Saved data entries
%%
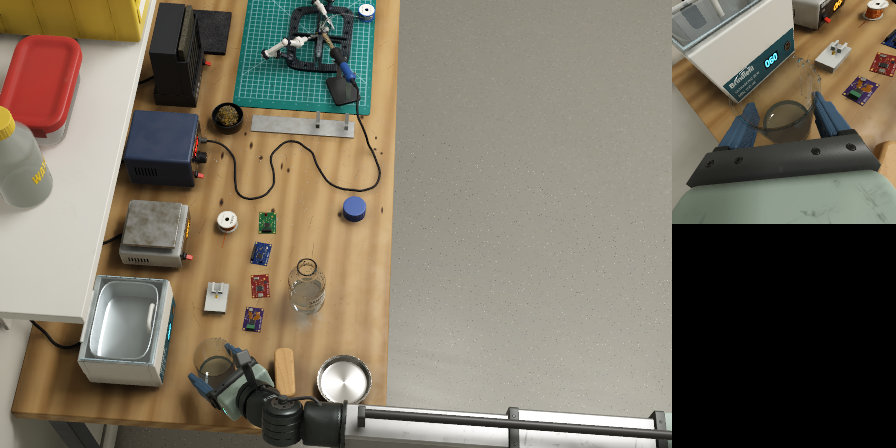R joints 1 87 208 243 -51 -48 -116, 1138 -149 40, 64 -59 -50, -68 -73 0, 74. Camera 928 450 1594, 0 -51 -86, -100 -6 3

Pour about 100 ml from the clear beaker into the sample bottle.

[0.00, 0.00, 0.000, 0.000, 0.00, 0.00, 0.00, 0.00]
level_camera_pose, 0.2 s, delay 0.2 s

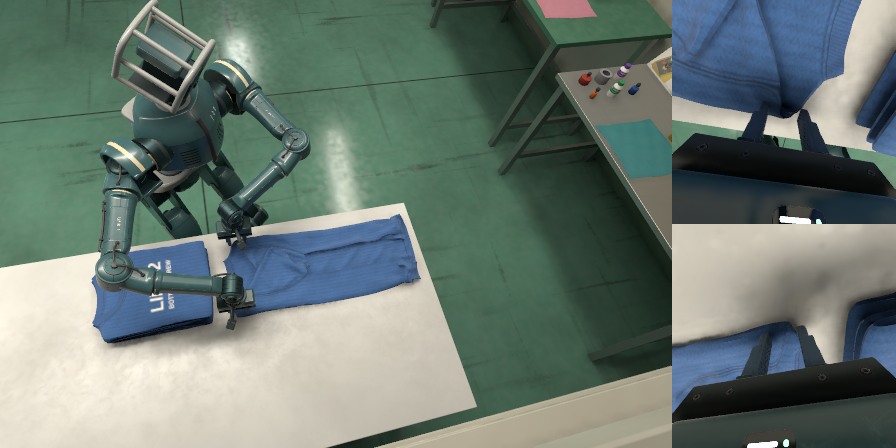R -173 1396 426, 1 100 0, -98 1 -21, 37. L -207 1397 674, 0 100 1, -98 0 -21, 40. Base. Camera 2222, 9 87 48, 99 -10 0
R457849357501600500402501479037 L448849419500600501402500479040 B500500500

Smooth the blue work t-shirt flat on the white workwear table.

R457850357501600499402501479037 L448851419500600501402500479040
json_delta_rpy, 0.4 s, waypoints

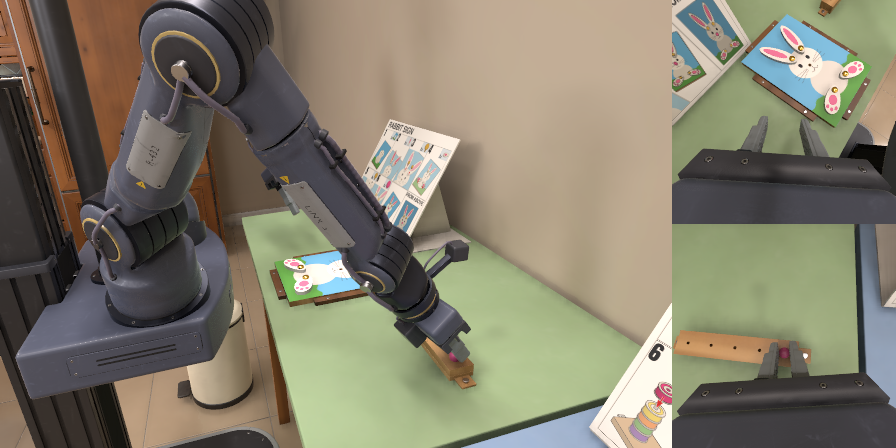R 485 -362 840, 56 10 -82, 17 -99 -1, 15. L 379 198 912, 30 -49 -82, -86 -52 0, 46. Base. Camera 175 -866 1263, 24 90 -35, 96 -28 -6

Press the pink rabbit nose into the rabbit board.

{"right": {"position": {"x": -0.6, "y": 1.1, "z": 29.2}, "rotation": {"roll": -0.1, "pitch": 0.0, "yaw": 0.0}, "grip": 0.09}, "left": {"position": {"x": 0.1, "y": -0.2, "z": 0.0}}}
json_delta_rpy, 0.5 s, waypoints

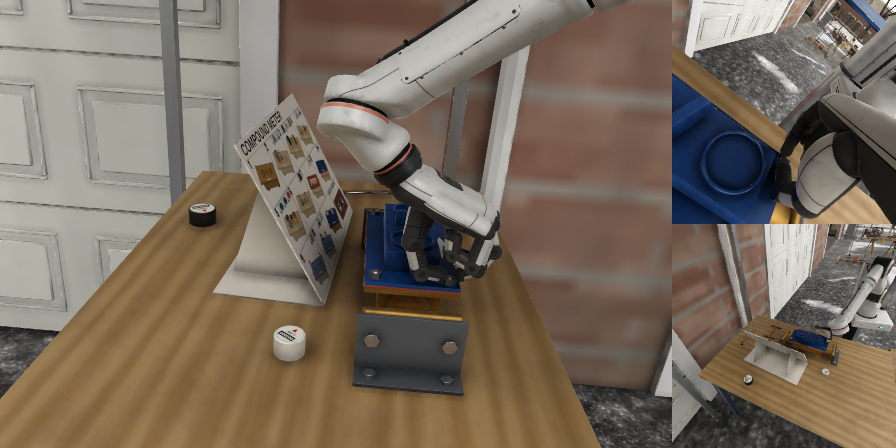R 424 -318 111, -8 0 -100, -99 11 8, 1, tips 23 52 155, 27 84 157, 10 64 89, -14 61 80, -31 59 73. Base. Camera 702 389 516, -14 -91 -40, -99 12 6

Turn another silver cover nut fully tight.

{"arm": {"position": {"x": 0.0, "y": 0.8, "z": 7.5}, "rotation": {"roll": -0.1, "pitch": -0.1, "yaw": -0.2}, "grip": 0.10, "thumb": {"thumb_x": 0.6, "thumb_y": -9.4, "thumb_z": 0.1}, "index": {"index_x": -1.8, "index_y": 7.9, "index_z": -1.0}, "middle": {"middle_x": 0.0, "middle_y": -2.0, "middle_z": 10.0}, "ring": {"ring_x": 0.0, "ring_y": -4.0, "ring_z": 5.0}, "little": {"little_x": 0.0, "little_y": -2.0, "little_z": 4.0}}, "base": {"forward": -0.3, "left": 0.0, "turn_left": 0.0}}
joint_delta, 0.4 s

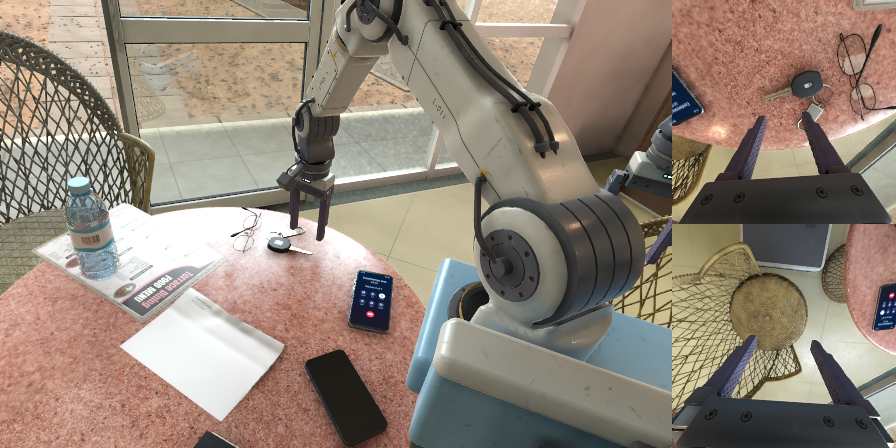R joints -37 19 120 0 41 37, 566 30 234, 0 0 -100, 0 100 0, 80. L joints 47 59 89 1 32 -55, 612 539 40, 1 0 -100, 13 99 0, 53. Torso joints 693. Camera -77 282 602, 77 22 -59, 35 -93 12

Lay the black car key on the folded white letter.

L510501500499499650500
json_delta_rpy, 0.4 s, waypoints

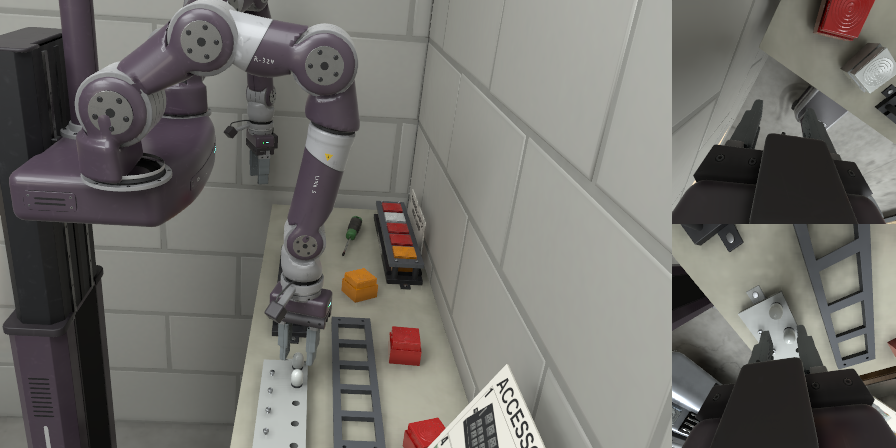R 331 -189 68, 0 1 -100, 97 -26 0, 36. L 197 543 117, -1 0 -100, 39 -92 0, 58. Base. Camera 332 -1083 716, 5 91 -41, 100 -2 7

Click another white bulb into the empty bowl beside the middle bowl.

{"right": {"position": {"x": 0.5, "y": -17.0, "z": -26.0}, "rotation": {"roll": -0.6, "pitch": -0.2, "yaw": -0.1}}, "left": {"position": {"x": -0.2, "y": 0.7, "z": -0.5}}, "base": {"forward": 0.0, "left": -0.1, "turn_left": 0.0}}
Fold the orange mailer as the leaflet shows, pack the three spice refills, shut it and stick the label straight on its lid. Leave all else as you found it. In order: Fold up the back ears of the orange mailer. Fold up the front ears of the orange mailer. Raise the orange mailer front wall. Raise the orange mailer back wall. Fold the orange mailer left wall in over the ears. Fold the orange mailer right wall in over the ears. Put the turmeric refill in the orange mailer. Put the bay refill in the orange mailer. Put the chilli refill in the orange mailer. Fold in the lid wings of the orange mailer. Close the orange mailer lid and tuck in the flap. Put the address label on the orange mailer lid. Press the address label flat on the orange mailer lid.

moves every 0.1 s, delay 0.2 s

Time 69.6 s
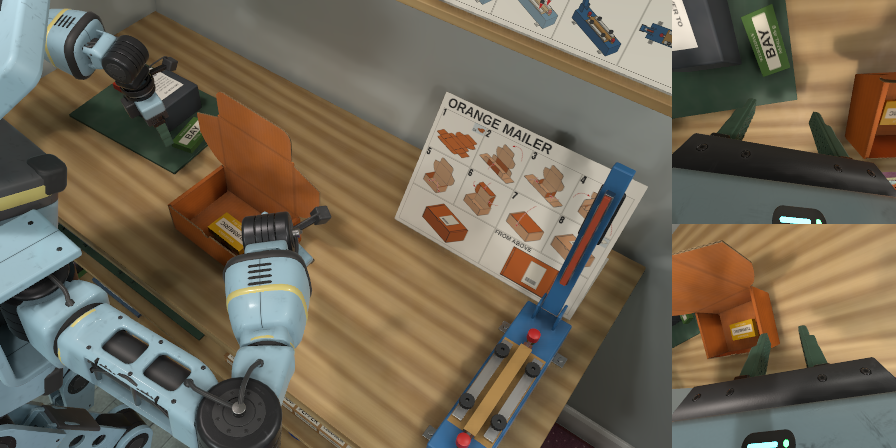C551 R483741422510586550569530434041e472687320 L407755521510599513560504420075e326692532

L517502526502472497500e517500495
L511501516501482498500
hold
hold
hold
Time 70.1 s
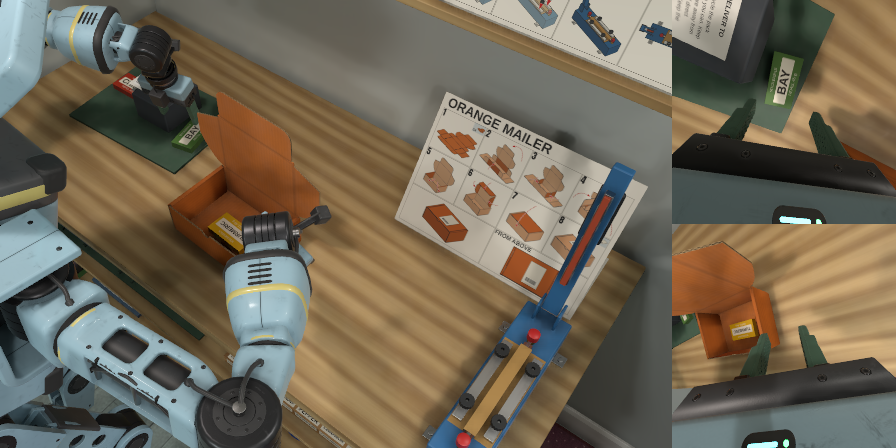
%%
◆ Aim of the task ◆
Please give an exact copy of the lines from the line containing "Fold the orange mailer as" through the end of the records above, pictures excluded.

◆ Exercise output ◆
Fold the orange mailer as the leaflet shows, pack the three spice refills, shut it and stick the label straight on its lid. Leave all else as you found it. In order: Fold up the back ears of the orange mailer. Fold up the front ears of the orange mailer. Raise the orange mailer front wall. Raise the orange mailer back wall. Fold the orange mailer left wall in over the ears. Fold the orange mailer right wall in over the ears. Put the turmeric refill in the orange mailer. Put the bay refill in the orange mailer. Put the chilli refill in the orange mailer. Fold in the lid wings of the orange mailer. Close the orange mailer lid and tuck in the flap. Put the address label on the orange mailer lid. Press the address label flat on the orange mailer lid.

moves every 0.1 s, delay 0.2 s

Time 69.6 s
C551 R483741422510586550569530434041e472687320 L407755521510599513560504420075e326692532

L517502526502472497500e517500495
L511501516501482498500
hold
hold
hold
Time 70.1 s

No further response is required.